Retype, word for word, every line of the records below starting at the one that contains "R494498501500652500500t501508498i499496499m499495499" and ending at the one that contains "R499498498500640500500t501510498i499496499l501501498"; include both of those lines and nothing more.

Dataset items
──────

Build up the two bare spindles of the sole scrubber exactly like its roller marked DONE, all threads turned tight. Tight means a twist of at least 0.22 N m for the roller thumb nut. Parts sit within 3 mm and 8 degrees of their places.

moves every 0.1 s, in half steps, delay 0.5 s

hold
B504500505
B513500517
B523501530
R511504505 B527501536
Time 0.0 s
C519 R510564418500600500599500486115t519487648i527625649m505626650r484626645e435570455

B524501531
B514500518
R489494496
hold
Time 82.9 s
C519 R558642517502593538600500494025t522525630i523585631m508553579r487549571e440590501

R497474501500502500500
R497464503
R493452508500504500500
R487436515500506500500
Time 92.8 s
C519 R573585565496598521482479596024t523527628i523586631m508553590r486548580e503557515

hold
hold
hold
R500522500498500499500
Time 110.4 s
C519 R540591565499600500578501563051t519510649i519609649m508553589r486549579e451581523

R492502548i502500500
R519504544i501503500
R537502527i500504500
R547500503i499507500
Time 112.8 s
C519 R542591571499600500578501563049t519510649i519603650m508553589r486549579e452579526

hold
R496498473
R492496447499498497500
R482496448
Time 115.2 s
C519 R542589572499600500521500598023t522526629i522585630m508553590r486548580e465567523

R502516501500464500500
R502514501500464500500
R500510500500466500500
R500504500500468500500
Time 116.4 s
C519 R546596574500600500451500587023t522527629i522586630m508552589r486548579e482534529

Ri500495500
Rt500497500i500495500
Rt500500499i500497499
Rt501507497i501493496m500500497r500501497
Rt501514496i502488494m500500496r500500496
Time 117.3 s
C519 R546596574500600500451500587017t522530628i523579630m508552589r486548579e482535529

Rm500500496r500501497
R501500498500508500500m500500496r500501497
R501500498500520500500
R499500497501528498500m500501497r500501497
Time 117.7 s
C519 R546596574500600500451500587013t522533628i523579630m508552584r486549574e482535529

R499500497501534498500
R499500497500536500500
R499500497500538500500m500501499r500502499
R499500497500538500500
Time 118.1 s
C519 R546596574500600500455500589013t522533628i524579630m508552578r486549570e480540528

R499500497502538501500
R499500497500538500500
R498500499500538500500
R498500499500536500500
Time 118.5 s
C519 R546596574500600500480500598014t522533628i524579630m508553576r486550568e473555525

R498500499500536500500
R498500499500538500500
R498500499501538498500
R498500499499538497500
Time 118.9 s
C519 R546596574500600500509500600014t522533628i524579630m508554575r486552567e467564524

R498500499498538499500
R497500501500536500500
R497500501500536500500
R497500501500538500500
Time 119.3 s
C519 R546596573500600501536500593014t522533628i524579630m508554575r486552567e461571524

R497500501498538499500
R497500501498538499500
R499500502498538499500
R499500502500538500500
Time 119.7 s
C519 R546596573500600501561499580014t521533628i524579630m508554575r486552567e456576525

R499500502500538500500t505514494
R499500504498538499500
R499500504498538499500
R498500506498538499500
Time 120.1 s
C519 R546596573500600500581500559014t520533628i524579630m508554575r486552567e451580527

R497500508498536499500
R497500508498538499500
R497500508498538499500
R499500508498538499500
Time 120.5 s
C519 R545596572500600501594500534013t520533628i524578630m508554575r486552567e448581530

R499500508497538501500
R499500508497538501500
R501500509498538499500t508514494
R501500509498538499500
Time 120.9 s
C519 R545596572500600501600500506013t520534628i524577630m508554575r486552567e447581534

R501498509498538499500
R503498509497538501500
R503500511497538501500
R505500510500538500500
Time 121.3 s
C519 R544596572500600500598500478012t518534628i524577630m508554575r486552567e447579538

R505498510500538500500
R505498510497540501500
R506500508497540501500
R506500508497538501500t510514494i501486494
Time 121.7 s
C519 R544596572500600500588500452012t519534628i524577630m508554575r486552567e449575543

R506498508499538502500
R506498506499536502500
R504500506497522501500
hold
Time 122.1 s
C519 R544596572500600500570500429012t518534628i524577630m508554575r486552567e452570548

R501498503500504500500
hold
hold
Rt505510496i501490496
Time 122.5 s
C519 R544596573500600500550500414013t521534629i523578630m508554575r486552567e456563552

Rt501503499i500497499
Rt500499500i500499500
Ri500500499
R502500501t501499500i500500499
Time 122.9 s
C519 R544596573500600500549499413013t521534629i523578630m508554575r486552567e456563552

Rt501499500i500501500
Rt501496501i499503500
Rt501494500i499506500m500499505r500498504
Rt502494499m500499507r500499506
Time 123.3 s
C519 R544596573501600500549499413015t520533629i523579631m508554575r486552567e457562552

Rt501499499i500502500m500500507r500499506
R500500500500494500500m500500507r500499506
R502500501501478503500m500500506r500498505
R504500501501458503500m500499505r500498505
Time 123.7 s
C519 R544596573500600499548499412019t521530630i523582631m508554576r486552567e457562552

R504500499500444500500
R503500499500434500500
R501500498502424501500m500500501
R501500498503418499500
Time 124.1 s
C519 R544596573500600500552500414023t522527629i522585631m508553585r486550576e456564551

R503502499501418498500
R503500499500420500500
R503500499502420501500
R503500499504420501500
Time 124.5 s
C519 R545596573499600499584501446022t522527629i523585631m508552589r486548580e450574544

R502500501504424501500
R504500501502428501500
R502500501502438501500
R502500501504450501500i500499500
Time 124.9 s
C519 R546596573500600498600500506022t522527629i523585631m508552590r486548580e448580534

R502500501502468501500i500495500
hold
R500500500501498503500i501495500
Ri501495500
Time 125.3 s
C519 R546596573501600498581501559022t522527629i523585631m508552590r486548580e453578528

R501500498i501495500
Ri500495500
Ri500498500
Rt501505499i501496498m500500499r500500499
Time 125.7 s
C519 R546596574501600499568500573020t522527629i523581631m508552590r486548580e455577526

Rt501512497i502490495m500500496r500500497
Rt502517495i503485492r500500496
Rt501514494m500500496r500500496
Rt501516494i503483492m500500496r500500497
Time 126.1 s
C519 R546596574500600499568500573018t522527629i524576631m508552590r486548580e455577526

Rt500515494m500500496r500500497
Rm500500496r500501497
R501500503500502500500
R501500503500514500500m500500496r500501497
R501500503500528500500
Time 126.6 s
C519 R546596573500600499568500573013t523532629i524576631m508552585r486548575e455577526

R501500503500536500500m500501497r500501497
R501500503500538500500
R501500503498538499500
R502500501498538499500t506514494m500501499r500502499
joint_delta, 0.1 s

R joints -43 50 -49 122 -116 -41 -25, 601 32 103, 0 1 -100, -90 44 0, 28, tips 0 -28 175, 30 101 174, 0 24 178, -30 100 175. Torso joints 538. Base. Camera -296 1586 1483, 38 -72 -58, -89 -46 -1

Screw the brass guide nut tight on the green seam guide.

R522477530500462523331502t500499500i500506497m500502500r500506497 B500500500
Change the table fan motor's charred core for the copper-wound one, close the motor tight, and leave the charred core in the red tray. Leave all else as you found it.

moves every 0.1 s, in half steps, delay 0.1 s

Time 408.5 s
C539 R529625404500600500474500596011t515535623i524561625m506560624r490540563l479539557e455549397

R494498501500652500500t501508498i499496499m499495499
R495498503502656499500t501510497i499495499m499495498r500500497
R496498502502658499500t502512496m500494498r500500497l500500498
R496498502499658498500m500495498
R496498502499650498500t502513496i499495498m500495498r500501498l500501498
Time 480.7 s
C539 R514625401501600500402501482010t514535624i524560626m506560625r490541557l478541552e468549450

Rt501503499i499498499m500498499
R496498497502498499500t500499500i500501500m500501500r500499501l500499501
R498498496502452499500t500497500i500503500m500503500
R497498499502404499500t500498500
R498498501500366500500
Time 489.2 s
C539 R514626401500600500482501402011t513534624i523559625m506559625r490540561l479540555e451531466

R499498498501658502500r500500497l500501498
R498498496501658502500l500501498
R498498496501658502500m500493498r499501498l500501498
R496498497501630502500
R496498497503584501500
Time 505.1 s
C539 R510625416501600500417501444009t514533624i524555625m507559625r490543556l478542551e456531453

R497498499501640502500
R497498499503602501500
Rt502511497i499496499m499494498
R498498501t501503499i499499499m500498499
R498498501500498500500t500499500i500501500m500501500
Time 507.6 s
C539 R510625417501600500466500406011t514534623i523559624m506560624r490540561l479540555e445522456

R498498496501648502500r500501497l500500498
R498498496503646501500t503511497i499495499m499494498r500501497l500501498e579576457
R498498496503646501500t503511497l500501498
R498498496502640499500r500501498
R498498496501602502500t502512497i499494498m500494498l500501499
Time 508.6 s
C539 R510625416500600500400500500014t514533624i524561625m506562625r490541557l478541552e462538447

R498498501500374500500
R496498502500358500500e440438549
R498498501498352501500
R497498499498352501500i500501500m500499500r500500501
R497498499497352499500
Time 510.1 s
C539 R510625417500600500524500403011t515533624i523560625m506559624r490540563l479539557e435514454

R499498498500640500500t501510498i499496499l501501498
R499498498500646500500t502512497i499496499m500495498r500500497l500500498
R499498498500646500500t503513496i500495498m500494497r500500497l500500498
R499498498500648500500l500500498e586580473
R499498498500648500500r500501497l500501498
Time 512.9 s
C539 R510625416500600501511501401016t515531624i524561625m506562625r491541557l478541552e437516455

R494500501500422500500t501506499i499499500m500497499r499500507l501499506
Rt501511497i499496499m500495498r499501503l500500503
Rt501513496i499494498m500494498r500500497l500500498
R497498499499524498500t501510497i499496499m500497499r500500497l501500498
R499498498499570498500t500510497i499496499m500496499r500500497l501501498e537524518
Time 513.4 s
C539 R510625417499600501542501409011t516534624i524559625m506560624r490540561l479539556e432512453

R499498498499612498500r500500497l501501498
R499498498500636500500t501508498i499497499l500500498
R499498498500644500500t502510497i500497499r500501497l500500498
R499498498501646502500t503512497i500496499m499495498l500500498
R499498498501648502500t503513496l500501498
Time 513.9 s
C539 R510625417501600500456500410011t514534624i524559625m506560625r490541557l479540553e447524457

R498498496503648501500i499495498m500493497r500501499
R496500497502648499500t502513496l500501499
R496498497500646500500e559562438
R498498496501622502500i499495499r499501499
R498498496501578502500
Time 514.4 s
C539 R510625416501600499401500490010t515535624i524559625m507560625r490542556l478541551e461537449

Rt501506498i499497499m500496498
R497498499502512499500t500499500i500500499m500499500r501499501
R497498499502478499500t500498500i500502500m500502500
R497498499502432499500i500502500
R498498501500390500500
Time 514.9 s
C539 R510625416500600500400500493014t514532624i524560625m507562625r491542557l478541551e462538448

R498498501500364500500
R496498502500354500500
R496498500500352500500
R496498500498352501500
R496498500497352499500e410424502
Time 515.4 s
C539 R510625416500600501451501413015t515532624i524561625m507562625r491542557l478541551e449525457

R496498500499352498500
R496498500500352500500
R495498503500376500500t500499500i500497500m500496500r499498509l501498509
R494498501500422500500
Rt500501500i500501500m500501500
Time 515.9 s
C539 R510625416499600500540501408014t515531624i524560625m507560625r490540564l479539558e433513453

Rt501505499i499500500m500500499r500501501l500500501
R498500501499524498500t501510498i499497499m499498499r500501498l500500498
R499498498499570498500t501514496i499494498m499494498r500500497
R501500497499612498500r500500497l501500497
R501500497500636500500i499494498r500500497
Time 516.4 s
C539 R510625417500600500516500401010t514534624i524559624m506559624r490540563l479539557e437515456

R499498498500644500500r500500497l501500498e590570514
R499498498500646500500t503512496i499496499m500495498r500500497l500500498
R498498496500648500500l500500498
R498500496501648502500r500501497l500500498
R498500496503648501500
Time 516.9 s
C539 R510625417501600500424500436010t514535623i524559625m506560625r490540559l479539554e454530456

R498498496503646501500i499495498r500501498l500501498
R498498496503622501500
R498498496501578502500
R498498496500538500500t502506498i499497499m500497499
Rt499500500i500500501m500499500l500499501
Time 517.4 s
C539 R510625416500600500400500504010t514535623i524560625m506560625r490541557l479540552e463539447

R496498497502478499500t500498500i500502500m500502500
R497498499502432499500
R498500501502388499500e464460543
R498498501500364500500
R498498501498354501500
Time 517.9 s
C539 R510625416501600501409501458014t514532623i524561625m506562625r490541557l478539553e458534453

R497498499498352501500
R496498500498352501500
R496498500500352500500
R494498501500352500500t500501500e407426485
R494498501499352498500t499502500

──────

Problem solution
R494498501500652500500t501508498i499496499m499495499
R495498503502656499500t501510497i499495499m499495498r500500497
R496498502502658499500t502512496m500494498r500500497l500500498
R496498502499658498500m500495498
R496498502499650498500t502513496i499495498m500495498r500501498l500501498
Time 480.7 s
C539 R514625401501600500402501482010t514535624i524560626m506560625r490541557l478541552e468549450

Rt501503499i499498499m500498499
R496498497502498499500t500499500i500501500m500501500r500499501l500499501
R498498496502452499500t500497500i500503500m500503500
R497498499502404499500t500498500
R498498501500366500500
Time 489.2 s
C539 R514626401500600500482501402011t513534624i523559625m506559625r490540561l479540555e451531466

R499498498501658502500r500500497l500501498
R498498496501658502500l500501498
R498498496501658502500m500493498r499501498l500501498
R496498497501630502500
R496498497503584501500
Time 505.1 s
C539 R510625416501600500417501444009t514533624i524555625m507559625r490543556l478542551e456531453

R497498499501640502500
R497498499503602501500
Rt502511497i499496499m499494498
R498498501t501503499i499499499m500498499
R498498501500498500500t500499500i500501500m500501500
Time 507.6 s
C539 R510625417501600500466500406011t514534623i523559624m506560624r490540561l479540555e445522456

R498498496501648502500r500501497l500500498
R498498496503646501500t503511497i499495499m499494498r500501497l500501498e579576457
R498498496503646501500t503511497l500501498
R498498496502640499500r500501498
R498498496501602502500t502512497i499494498m500494498l500501499
Time 508.6 s
C539 R510625416500600500400500500014t514533624i524561625m506562625r490541557l478541552e462538447

R498498501500374500500
R496498502500358500500e440438549
R498498501498352501500
R497498499498352501500i500501500m500499500r500500501
R497498499497352499500
Time 510.1 s
C539 R510625417500600500524500403011t515533624i523560625m506559624r490540563l479539557e435514454

R499498498500640500500t501510498i499496499l501501498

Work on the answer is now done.